A State Patrol spokesperson confirmed that the patrol received Hunt’s letter and is in communication with the Attorney General’s Office. A spokesperson for the AG’s Office said the office will review the letter and assess its role.

Groene on Friday acknowledged that he “made a mistake” in taking the photos. Asked why he took them, he said: “Just stupid. I just did — stupid.”

He said he intended to submit his letter of resignation Monday. He cited the politics of the ordeal, rather than “the seriousness of the crime,” as his rationale for resigning. Groene is a registered Republican.

“I’m not gonna let the Democrats attack me and embarrass my family and my wife,” he said.

The Nebraska Democratic Party put out a statement condemning the senator and the state GOP on Friday before Groene announced his resignation. Democratic Party Chair Jane Kleeb urged Sen. Mike Hilgers, speaker of the Legislature, to answer questions regarding the incident.

Hilgers on Friday acknowledged that Groene informed him of his intent to resign — a decision that was supported by top Republican officials.

Gov. Pete Ricketts also said he spoke with Groene on Friday “and we both agreed it was best for him to resign.”

Taylor Gage, executive director of the Nebraska GOP, told The World-Herald in an email that the party supports Groene’s decision to resign.

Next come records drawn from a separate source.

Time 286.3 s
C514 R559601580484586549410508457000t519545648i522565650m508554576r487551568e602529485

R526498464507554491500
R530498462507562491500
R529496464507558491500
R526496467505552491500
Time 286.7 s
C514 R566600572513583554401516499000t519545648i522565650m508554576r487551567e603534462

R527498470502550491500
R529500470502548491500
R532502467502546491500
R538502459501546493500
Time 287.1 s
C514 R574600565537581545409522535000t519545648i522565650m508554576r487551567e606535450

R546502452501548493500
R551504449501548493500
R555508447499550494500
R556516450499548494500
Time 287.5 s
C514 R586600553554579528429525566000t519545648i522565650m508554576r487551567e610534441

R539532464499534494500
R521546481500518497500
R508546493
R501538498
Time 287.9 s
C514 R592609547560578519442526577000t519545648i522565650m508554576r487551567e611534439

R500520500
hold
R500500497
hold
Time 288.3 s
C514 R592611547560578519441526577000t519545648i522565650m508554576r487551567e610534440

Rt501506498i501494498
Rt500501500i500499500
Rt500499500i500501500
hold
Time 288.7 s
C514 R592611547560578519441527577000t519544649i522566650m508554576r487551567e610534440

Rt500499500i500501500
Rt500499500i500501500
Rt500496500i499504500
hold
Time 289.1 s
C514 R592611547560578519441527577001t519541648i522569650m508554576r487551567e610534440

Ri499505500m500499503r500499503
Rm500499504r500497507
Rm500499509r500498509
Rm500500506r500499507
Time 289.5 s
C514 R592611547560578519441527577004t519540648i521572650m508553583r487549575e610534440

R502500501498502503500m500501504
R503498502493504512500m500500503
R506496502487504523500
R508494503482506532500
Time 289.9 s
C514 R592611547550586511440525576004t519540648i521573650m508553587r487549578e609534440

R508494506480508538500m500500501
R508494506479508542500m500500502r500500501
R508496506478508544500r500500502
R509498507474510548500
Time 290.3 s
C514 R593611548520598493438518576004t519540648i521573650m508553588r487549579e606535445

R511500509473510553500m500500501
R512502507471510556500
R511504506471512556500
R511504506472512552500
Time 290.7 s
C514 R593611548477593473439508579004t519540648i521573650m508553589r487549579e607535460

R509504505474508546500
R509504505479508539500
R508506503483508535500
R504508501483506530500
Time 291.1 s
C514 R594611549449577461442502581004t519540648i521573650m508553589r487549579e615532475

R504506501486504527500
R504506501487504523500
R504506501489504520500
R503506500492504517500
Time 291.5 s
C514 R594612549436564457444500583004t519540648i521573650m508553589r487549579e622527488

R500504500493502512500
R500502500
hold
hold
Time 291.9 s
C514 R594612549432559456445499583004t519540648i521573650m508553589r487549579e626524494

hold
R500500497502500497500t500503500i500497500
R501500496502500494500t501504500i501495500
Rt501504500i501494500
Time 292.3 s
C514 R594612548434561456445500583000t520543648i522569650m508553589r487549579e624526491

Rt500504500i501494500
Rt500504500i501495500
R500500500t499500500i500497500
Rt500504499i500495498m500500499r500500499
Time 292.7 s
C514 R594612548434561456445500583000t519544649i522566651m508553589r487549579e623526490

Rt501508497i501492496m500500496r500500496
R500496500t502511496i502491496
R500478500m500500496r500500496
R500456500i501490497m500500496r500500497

Groene, who is barred from seeking reelection in the Legislature due to term limits, said he was dropping his candidacy for a seat on the University of Nebraska Board of Regents and leaving politics all together.

“I’m done with politics,” he said. “I’m done.”

Ricketts will be able to appoint a replacement for the remainder of Groene’s term, which ends in early January 2023. To serve beyond that date, a candidate would have to run for election this year. As of Friday, three candidates had filed for Groene’s District 42 seat: Chris Bruns, Mel McNea and Brenda K. Fourtner. Individuals who don’t currently hold elected office have until March 1 to file.

Thursday marked the 28th day of a 60-day legislative session. Lawmakers are expected to return Tuesday to the Capitol after a four-day recess.